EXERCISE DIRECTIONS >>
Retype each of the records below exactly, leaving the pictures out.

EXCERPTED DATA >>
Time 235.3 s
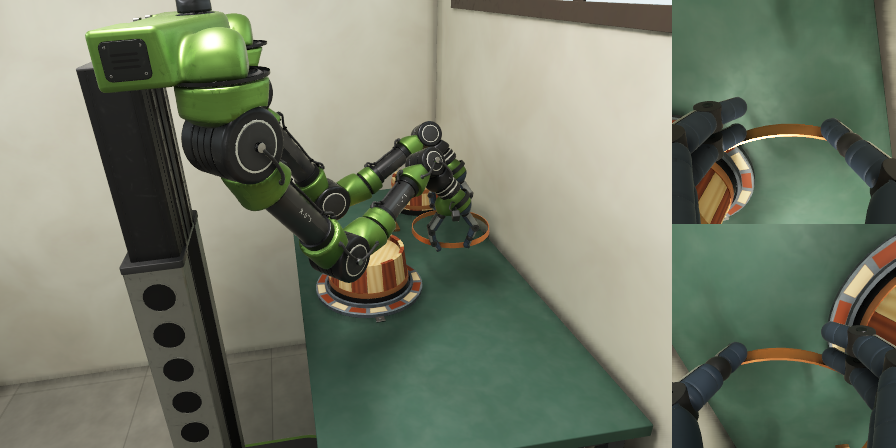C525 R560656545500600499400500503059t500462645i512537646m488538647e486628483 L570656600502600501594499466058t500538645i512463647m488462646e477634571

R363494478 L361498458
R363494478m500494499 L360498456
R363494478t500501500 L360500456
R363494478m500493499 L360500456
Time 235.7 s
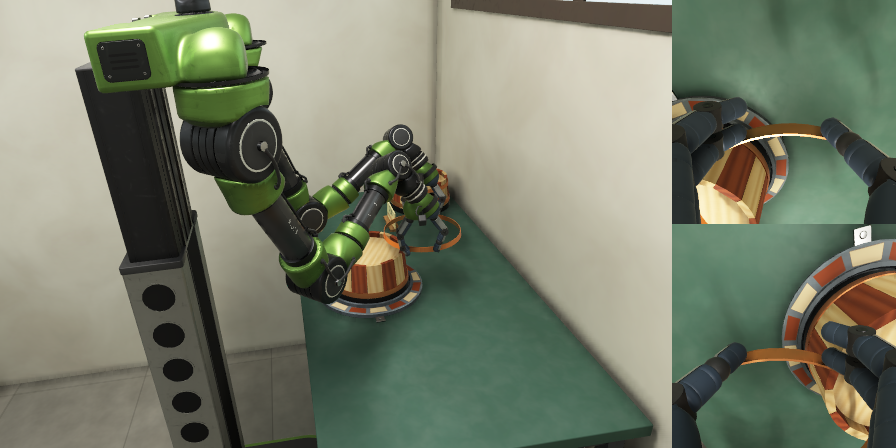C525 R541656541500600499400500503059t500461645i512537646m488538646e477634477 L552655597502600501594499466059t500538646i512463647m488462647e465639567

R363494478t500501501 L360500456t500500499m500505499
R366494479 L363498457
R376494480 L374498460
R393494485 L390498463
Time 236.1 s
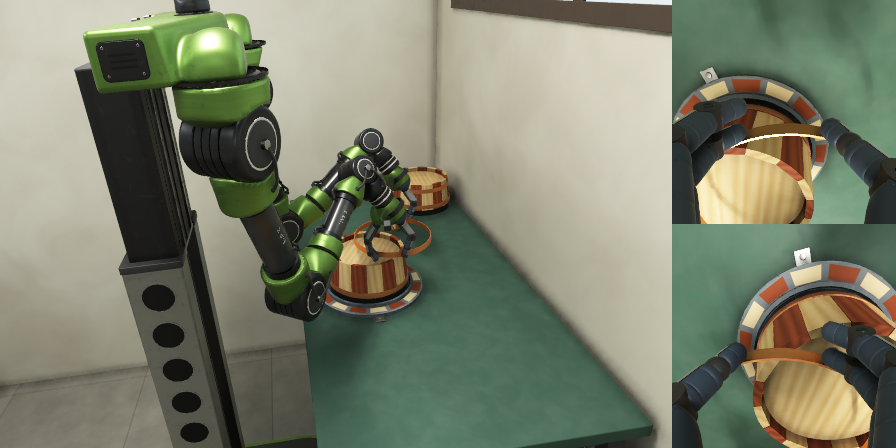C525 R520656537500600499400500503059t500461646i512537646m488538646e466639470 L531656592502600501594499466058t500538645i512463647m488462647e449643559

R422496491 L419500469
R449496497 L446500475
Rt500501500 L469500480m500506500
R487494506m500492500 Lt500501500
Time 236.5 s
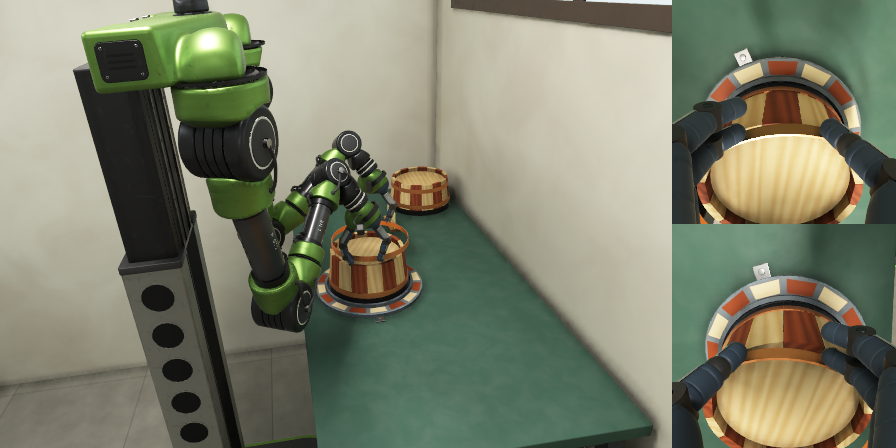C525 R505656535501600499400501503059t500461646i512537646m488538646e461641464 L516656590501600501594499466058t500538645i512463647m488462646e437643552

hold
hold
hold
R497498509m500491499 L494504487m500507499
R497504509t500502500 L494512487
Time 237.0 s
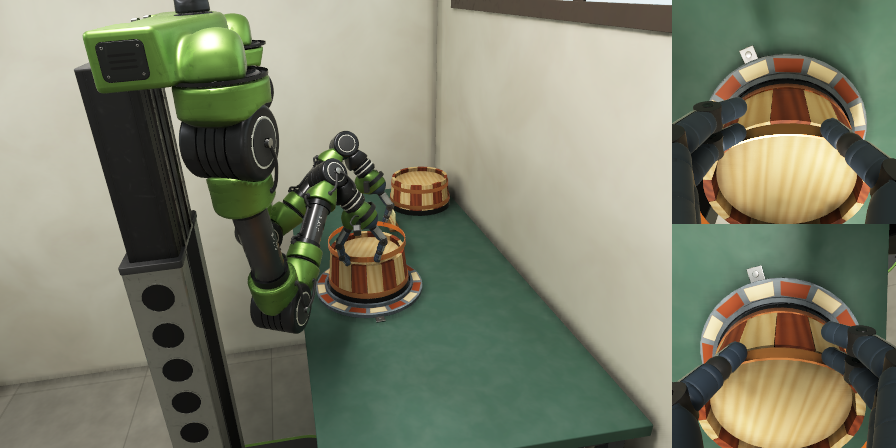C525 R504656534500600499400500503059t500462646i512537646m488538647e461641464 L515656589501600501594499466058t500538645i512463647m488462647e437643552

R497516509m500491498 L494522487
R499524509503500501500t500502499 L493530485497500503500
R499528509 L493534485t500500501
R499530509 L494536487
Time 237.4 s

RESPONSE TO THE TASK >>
Time 235.3 s
C525 R560656545500600499400500503059t500462645i512537646m488538647e486628483 L570656600502600501594499466058t500538645i512463647m488462646e477634571

R363494478 L361498458
R363494478m500494499 L360498456
R363494478t500501500 L360500456
R363494478m500493499 L360500456
Time 235.7 s
C525 R541656541500600499400500503059t500461645i512537646m488538646e477634477 L552655597502600501594499466059t500538646i512463647m488462647e465639567

R363494478t500501501 L360500456t500500499m500505499
R366494479 L363498457
R376494480 L374498460
R393494485 L390498463
Time 236.1 s
C525 R520656537500600499400500503059t500461646i512537646m488538646e466639470 L531656592502600501594499466058t500538645i512463647m488462647e449643559

R422496491 L419500469
R449496497 L446500475
Rt500501500 L469500480m500506500
R487494506m500492500 Lt500501500
Time 236.5 s
C525 R505656535501600499400501503059t500461646i512537646m488538646e461641464 L516656590501600501594499466058t500538645i512463647m488462646e437643552

hold
hold
hold
R497498509m500491499 L494504487m500507499
R497504509t500502500 L494512487
Time 237.0 s
C525 R504656534500600499400500503059t500462646i512537646m488538647e461641464 L515656589501600501594499466058t500538645i512463647m488462647e437643552

R497516509m500491498 L494522487
R499524509503500501500t500502499 L493530485497500503500
R499528509 L493534485t500500501
R499530509 L494536487
Time 237.4 s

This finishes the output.